Слова Лагардера заставили Морда задрожать от ужаса. Он знал о доблестях графа лишь понаслышке, но он увидел молнию, сверкнувшую в его взгляде, и понял, что Лагардер непременно выполнит свое обещание. Испанцу дали пять минут; он благоразумно использовал их во свое спасение.
– Я буду говорить, – произнес он, – но что вы со мной сделаете потом? Если вы собираетесь отплатить мне за это новой пыткой, то я лучше умру прямо сейчас, никого не предав.

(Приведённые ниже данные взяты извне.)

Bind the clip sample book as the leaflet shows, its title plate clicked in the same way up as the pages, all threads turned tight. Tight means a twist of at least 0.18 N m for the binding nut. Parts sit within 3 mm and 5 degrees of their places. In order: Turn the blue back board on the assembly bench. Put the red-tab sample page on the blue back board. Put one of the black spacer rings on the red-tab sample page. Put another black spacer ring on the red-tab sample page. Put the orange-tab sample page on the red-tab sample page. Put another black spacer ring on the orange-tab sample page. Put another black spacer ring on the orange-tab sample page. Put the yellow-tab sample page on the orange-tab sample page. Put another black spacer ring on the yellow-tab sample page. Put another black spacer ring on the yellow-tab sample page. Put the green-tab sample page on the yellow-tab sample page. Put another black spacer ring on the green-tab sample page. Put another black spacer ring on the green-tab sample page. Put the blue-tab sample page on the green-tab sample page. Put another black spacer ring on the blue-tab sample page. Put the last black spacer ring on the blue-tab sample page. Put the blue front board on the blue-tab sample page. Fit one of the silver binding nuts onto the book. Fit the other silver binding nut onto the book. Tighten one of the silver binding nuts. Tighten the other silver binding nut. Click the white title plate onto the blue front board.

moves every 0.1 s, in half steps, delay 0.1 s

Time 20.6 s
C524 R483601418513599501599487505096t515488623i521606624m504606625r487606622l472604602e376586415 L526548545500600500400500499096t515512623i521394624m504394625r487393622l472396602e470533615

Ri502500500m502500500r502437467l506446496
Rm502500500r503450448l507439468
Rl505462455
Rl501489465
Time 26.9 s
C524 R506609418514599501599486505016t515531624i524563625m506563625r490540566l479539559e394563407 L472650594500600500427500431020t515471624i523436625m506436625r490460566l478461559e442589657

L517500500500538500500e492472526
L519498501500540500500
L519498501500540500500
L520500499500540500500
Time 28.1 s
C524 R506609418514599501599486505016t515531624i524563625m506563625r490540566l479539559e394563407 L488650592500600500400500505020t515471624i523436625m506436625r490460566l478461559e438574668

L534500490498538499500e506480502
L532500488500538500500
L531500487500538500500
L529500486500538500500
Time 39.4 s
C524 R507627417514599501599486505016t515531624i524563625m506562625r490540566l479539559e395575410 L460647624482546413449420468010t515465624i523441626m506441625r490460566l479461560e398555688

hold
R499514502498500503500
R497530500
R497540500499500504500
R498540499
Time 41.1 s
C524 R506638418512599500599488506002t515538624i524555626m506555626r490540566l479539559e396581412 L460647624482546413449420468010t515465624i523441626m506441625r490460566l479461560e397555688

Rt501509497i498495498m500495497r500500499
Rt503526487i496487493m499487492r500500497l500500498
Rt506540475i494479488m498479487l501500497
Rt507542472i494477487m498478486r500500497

– Если ты скажешь правду, – ответил Лагардер, – ты будешь волен идти, куда тебе заблагорассудится.
– Вы клянетесь?
– Тысяча чертей! – заорал гасконец, встряхнув его. – Ты что ж, думаешь, что Лагардер своего слова не держит?!
– Говори, – сказал Анри, – и, если тебе дорога твоя шкура, не вздумай лгать.
– Ну что ж, – начал каталанец, – вчера я и мои приятели бродили по берегу моря на испанской стороне…
– В поисках какой-нибудь отвратительной работенки, – вмешался Шаверни.
– Отвратительной… слово-то какое! Каждый делает, что может, особенно если у него нет ничего, кроме шпаги, чтобы не умереть с голоду. В общем, к нам подъехали какие-то всадники, а Жандри, наш главарь, всех их знал. Он перебросился парой слов с двумя дворянами…
– Ну да, – сказал граф, – Гонзага и Пейроль… Что было дальше?